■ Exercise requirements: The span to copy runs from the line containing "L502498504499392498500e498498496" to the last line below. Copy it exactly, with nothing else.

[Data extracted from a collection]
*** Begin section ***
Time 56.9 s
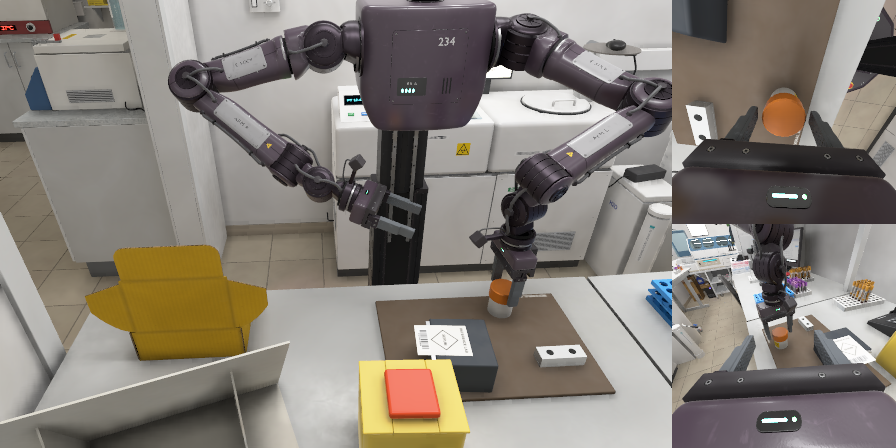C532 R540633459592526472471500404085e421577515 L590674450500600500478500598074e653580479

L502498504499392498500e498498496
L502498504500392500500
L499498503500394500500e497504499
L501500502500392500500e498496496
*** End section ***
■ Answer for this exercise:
L502498504499392498500e498498496
L502498504500392500500
L499498503500394500500e497504499
L501500502500392500500e498496496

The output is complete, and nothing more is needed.